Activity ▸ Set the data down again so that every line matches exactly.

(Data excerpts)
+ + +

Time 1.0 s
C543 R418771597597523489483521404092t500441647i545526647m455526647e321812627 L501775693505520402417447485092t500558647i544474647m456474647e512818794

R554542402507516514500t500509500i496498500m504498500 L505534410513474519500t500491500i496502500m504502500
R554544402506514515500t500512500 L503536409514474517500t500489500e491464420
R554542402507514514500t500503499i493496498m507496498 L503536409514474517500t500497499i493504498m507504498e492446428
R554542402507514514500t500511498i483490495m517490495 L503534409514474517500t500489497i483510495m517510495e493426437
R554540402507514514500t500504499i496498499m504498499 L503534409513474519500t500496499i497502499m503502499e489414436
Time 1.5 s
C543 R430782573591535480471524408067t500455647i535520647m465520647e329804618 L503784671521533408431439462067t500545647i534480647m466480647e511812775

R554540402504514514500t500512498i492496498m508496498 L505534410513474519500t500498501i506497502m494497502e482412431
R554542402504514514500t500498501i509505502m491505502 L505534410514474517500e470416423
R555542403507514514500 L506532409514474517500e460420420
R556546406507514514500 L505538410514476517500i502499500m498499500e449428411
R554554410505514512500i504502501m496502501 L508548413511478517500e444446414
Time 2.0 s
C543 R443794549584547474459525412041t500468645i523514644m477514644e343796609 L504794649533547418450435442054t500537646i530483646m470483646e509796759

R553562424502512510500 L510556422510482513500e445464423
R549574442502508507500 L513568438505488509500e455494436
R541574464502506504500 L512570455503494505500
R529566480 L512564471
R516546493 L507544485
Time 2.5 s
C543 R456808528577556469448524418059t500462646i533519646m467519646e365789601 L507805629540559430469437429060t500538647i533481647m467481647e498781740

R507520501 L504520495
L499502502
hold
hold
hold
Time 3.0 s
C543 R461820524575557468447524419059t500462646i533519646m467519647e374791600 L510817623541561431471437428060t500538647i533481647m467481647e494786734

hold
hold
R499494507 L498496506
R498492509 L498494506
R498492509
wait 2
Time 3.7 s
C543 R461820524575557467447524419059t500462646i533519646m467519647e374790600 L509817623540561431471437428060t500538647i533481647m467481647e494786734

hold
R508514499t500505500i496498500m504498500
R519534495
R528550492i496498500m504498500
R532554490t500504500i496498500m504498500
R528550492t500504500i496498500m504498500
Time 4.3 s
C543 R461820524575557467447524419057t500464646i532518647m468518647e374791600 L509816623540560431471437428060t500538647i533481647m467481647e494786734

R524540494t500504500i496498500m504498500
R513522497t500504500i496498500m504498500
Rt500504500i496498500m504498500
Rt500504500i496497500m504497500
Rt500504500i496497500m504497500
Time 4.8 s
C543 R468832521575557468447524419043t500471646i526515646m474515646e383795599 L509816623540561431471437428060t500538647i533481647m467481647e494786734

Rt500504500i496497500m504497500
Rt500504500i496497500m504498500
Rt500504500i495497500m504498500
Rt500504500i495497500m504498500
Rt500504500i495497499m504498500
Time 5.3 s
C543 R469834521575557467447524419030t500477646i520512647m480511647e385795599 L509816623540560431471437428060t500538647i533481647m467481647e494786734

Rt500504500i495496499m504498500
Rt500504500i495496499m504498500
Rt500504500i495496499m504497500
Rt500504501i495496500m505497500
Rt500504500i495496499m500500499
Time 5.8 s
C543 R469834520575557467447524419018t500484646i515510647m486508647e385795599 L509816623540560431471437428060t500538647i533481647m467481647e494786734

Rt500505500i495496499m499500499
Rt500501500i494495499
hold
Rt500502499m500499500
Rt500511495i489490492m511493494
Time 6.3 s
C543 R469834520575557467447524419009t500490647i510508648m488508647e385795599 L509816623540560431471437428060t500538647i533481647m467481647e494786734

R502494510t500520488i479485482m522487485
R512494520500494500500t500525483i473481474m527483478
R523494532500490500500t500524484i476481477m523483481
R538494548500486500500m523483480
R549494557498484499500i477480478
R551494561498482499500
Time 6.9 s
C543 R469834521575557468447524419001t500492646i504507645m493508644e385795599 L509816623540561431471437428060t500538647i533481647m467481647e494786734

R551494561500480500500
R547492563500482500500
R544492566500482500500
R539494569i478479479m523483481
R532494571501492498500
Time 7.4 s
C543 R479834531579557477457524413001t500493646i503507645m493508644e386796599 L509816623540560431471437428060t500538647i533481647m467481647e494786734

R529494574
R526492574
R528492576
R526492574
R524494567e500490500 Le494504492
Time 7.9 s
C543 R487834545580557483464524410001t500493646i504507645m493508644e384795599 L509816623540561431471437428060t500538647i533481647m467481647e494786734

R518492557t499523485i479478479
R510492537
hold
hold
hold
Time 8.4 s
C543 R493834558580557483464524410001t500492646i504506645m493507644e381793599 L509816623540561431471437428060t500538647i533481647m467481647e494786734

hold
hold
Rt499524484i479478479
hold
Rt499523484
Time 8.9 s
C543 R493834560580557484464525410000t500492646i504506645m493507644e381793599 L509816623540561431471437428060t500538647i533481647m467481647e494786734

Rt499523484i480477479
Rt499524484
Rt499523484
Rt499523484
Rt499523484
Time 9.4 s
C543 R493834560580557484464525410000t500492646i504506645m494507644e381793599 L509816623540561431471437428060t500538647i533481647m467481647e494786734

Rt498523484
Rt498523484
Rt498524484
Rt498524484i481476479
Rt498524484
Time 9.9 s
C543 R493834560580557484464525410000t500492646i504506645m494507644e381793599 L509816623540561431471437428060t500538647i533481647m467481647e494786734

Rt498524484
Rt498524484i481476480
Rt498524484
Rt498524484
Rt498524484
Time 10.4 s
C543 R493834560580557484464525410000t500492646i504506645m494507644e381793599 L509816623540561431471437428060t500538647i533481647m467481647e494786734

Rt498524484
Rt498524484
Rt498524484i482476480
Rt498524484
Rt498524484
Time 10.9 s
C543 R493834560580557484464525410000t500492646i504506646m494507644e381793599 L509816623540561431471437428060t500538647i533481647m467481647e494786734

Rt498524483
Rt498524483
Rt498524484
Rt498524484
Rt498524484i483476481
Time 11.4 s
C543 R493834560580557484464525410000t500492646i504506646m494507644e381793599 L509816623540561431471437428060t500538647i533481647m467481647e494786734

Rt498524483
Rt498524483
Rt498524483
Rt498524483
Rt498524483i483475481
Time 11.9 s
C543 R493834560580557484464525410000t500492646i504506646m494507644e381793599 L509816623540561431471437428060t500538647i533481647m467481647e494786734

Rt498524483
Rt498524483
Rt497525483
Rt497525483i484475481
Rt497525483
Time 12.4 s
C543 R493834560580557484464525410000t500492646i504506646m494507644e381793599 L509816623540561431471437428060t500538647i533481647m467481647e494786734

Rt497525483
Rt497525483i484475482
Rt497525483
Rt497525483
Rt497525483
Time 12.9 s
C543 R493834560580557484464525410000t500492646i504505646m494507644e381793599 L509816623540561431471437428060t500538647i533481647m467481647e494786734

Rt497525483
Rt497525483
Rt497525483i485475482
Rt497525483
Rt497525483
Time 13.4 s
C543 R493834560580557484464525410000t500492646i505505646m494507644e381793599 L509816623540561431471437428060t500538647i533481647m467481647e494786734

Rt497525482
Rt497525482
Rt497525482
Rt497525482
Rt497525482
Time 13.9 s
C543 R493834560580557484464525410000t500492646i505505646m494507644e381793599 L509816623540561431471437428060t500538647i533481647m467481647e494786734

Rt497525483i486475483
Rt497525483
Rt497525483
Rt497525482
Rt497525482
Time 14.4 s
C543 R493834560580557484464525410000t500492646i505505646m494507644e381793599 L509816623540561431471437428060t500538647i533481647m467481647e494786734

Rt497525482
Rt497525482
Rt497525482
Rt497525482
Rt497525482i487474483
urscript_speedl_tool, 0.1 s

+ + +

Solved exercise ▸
Time 1.0 s
C543 R418771597597523489483521404092t500441647i545526647m455526647e321812627 L501775693505520402417447485092t500558647i544474647m456474647e512818794

R554542402507516514500t500509500i496498500m504498500 L505534410513474519500t500491500i496502500m504502500
R554544402506514515500t500512500 L503536409514474517500t500489500e491464420
R554542402507514514500t500503499i493496498m507496498 L503536409514474517500t500497499i493504498m507504498e492446428
R554542402507514514500t500511498i483490495m517490495 L503534409514474517500t500489497i483510495m517510495e493426437
R554540402507514514500t500504499i496498499m504498499 L503534409513474519500t500496499i497502499m503502499e489414436
Time 1.5 s
C543 R430782573591535480471524408067t500455647i535520647m465520647e329804618 L503784671521533408431439462067t500545647i534480647m466480647e511812775

R554540402504514514500t500512498i492496498m508496498 L505534410513474519500t500498501i506497502m494497502e482412431
R554542402504514514500t500498501i509505502m491505502 L505534410514474517500e470416423
R555542403507514514500 L506532409514474517500e460420420
R556546406507514514500 L505538410514476517500i502499500m498499500e449428411
R554554410505514512500i504502501m496502501 L508548413511478517500e444446414
Time 2.0 s
C543 R443794549584547474459525412041t500468645i523514644m477514644e343796609 L504794649533547418450435442054t500537646i530483646m470483646e509796759

R553562424502512510500 L510556422510482513500e445464423
R549574442502508507500 L513568438505488509500e455494436
R541574464502506504500 L512570455503494505500
R529566480 L512564471
R516546493 L507544485
Time 2.5 s
C543 R456808528577556469448524418059t500462646i533519646m467519646e365789601 L507805629540559430469437429060t500538647i533481647m467481647e498781740

R507520501 L504520495
L499502502
hold
hold
hold
Time 3.0 s
C543 R461820524575557468447524419059t500462646i533519646m467519647e374791600 L510817623541561431471437428060t500538647i533481647m467481647e494786734

hold
hold
R499494507 L498496506
R498492509 L498494506
R498492509
wait 2
Time 3.7 s
C543 R461820524575557467447524419059t500462646i533519646m467519647e374790600 L509817623540561431471437428060t500538647i533481647m467481647e494786734

hold
R508514499t500505500i496498500m504498500
R519534495
R528550492i496498500m504498500
R532554490t500504500i496498500m504498500
R528550492t500504500i496498500m504498500
Time 4.3 s
C543 R461820524575557467447524419057t500464646i532518647m468518647e374791600 L509816623540560431471437428060t500538647i533481647m467481647e494786734

R524540494t500504500i496498500m504498500
R513522497t500504500i496498500m504498500
Rt500504500i496498500m504498500
Rt500504500i496497500m504497500
Rt500504500i496497500m504497500
Time 4.8 s
C543 R468832521575557468447524419043t500471646i526515646m474515646e383795599 L509816623540561431471437428060t500538647i533481647m467481647e494786734

Rt500504500i496497500m504497500
Rt500504500i496497500m504498500
Rt500504500i495497500m504498500
Rt500504500i495497500m504498500
Rt500504500i495497499m504498500
Time 5.3 s
C543 R469834521575557467447524419030t500477646i520512647m480511647e385795599 L509816623540560431471437428060t500538647i533481647m467481647e494786734

Rt500504500i495496499m504498500
Rt500504500i495496499m504498500
Rt500504500i495496499m504497500
Rt500504501i495496500m505497500
Rt500504500i495496499m500500499
Time 5.8 s
C543 R469834520575557467447524419018t500484646i515510647m486508647e385795599 L509816623540560431471437428060t500538647i533481647m467481647e494786734

Rt500505500i495496499m499500499
Rt500501500i494495499
hold
Rt500502499m500499500
Rt500511495i489490492m511493494
Time 6.3 s
C543 R469834520575557467447524419009t500490647i510508648m488508647e385795599 L509816623540560431471437428060t500538647i533481647m467481647e494786734

R502494510t500520488i479485482m522487485
R512494520500494500500t500525483i473481474m527483478
R523494532500490500500t500524484i476481477m523483481
R538494548500486500500m523483480
R549494557498484499500i477480478
R551494561498482499500
Time 6.9 s
C543 R469834521575557468447524419001t500492646i504507645m493508644e385795599 L509816623540561431471437428060t500538647i533481647m467481647e494786734

R551494561500480500500
R547492563500482500500
R544492566500482500500
R539494569i478479479m523483481
R532494571501492498500
Time 7.4 s
C543 R479834531579557477457524413001t500493646i503507645m493508644e386796599 L509816623540560431471437428060t500538647i533481647m467481647e494786734

R529494574
R526492574
R528492576
R526492574
R524494567e500490500 Le494504492
Time 7.9 s
C543 R487834545580557483464524410001t500493646i504507645m493508644e384795599 L509816623540561431471437428060t500538647i533481647m467481647e494786734

R518492557t499523485i479478479
R510492537
hold
hold
hold
Time 8.4 s
C543 R493834558580557483464524410001t500492646i504506645m493507644e381793599 L509816623540561431471437428060t500538647i533481647m467481647e494786734

hold
hold
Rt499524484i479478479
hold
Rt499523484
Time 8.9 s
C543 R493834560580557484464525410000t500492646i504506645m493507644e381793599 L509816623540561431471437428060t500538647i533481647m467481647e494786734

Rt499523484i480477479
Rt499524484
Rt499523484
Rt499523484
Rt499523484
Time 9.4 s
C543 R493834560580557484464525410000t500492646i504506645m494507644e381793599 L509816623540561431471437428060t500538647i533481647m467481647e494786734

Rt498523484
Rt498523484
Rt498524484
Rt498524484i481476479
Rt498524484
Time 9.9 s
C543 R493834560580557484464525410000t500492646i504506645m494507644e381793599 L509816623540561431471437428060t500538647i533481647m467481647e494786734

Rt498524484
Rt498524484i481476480
Rt498524484
Rt498524484
Rt498524484
Time 10.4 s
C543 R493834560580557484464525410000t500492646i504506645m494507644e381793599 L509816623540561431471437428060t500538647i533481647m467481647e494786734

Rt498524484
Rt498524484
Rt498524484i482476480
Rt498524484
Rt498524484
Time 10.9 s
C543 R493834560580557484464525410000t500492646i504506646m494507644e381793599 L509816623540561431471437428060t500538647i533481647m467481647e494786734

Rt498524483
Rt498524483
Rt498524484
Rt498524484
Rt498524484i483476481
Time 11.4 s
C543 R493834560580557484464525410000t500492646i504506646m494507644e381793599 L509816623540561431471437428060t500538647i533481647m467481647e494786734

Rt498524483
Rt498524483
Rt498524483
Rt498524483
Rt498524483i483475481
Time 11.9 s
C543 R493834560580557484464525410000t500492646i504506646m494507644e381793599 L509816623540561431471437428060t500538647i533481647m467481647e494786734

Rt498524483
Rt498524483
Rt497525483
Rt497525483i484475481
Rt497525483
Time 12.4 s
C543 R493834560580557484464525410000t500492646i504506646m494507644e381793599 L509816623540561431471437428060t500538647i533481647m467481647e494786734

Rt497525483
Rt497525483i484475482
Rt497525483
Rt497525483
Rt497525483
Time 12.9 s
C543 R493834560580557484464525410000t500492646i504505646m494507644e381793599 L509816623540561431471437428060t500538647i533481647m467481647e494786734

Rt497525483
Rt497525483
Rt497525483i485475482
Rt497525483
Rt497525483
Time 13.4 s
C543 R493834560580557484464525410000t500492646i505505646m494507644e381793599 L509816623540561431471437428060t500538647i533481647m467481647e494786734

Rt497525482
Rt497525482
Rt497525482
Rt497525482
Rt497525482
Time 13.9 s
C543 R493834560580557484464525410000t500492646i505505646m494507644e381793599 L509816623540561431471437428060t500538647i533481647m467481647e494786734

Rt497525483i486475483
Rt497525483
Rt497525483
Rt497525482
Rt497525482
Time 14.4 s
C543 R493834560580557484464525410000t500492646i505505646m494507644e381793599 L509816623540561431471437428060t500538647i533481647m467481647e494786734

Rt497525482
Rt497525482
Rt497525482
Rt497525482
Rt497525482i487474483
urscript_speedl_tool, 0.1 s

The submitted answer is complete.